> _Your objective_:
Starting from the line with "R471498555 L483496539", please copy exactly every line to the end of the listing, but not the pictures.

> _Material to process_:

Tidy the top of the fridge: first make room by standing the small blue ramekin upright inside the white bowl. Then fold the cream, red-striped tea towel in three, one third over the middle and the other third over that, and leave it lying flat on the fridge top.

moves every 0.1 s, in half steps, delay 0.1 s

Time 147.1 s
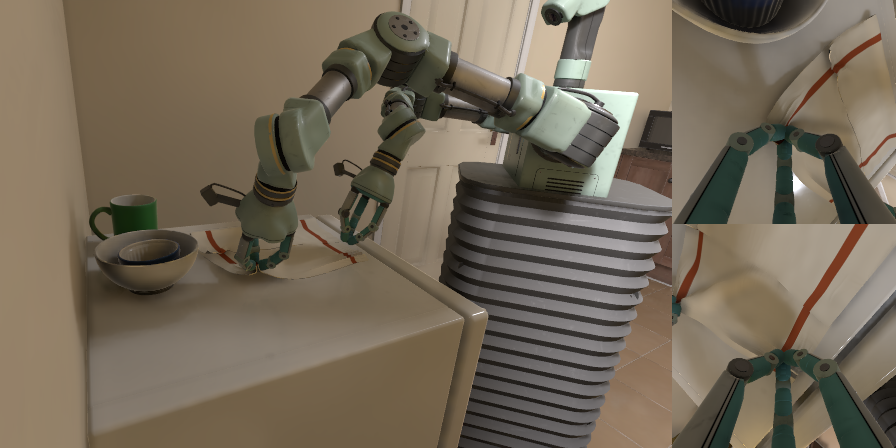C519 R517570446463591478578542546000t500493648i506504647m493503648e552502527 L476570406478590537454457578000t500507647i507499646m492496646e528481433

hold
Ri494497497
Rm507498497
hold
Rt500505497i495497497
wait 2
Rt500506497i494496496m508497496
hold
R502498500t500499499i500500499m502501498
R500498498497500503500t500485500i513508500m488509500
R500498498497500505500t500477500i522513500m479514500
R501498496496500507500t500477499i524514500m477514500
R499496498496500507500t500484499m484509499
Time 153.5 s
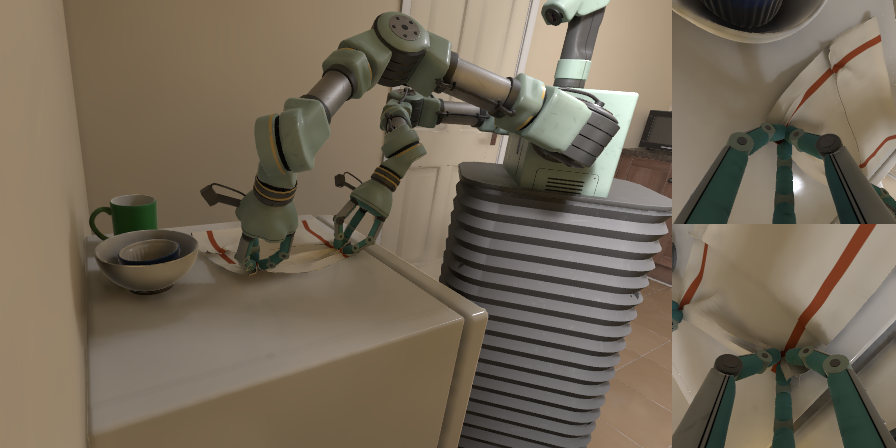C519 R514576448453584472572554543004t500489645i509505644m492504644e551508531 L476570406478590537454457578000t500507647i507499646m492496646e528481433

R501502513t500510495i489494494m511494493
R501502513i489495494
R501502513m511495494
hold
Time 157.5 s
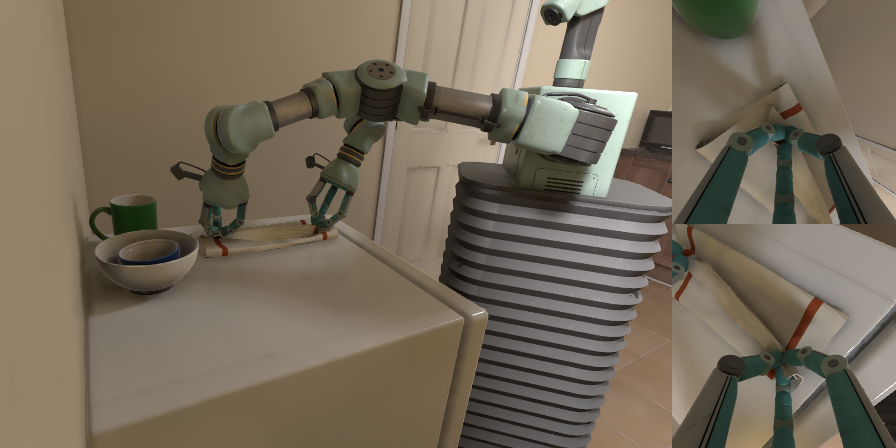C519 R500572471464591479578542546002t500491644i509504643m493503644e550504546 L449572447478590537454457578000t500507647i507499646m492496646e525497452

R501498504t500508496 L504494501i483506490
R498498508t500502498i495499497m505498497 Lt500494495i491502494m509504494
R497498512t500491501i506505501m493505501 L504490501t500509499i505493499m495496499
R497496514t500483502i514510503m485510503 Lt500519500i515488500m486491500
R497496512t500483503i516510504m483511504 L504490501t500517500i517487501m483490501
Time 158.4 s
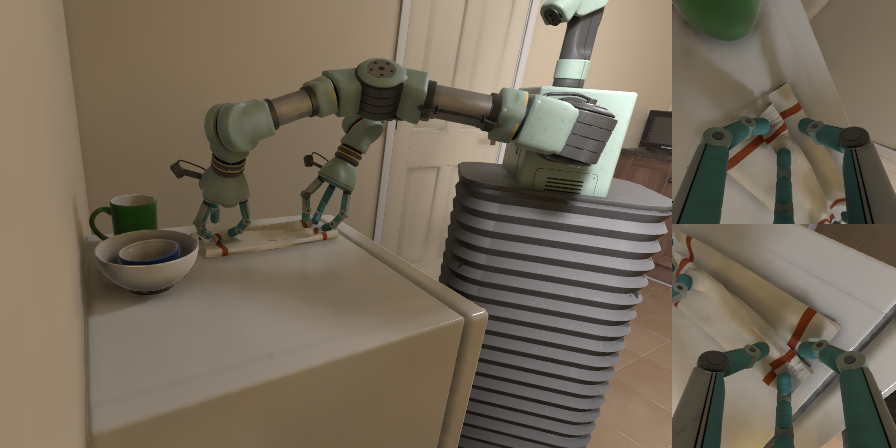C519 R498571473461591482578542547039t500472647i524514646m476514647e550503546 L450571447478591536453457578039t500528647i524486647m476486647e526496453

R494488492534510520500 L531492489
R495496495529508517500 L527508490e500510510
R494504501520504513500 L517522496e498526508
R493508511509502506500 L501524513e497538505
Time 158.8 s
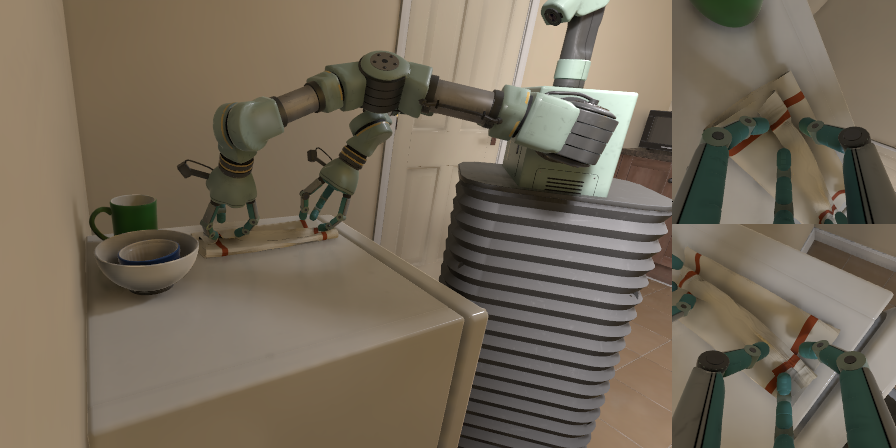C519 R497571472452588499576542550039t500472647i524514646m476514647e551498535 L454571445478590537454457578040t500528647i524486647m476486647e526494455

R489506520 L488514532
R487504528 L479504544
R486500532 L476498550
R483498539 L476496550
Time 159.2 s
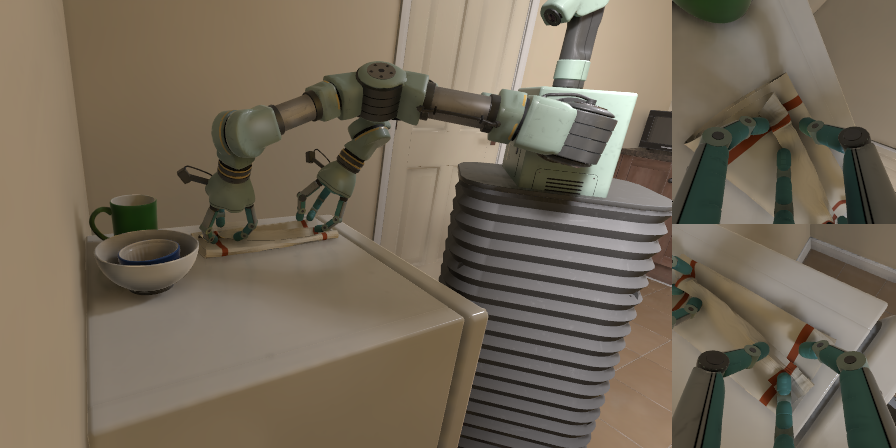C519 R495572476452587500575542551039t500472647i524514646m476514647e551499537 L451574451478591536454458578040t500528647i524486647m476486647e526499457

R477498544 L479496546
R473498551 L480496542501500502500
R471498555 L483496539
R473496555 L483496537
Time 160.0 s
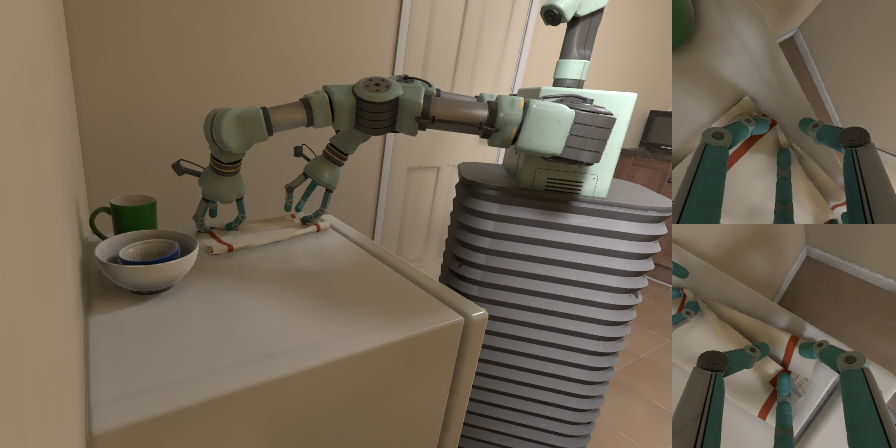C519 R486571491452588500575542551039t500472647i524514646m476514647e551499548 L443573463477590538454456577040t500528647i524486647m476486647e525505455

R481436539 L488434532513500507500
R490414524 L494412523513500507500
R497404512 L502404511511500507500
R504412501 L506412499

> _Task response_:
R471498555 L483496539
R473496555 L483496537
Time 160.0 s
C519 R486571491452588500575542551039t500472647i524514646m476514647e551499548 L443573463477590538454456577040t500528647i524486647m476486647e525505455

R481436539 L488434532513500507500
R490414524 L494412523513500507500
R497404512 L502404511511500507500
R504412501 L506412499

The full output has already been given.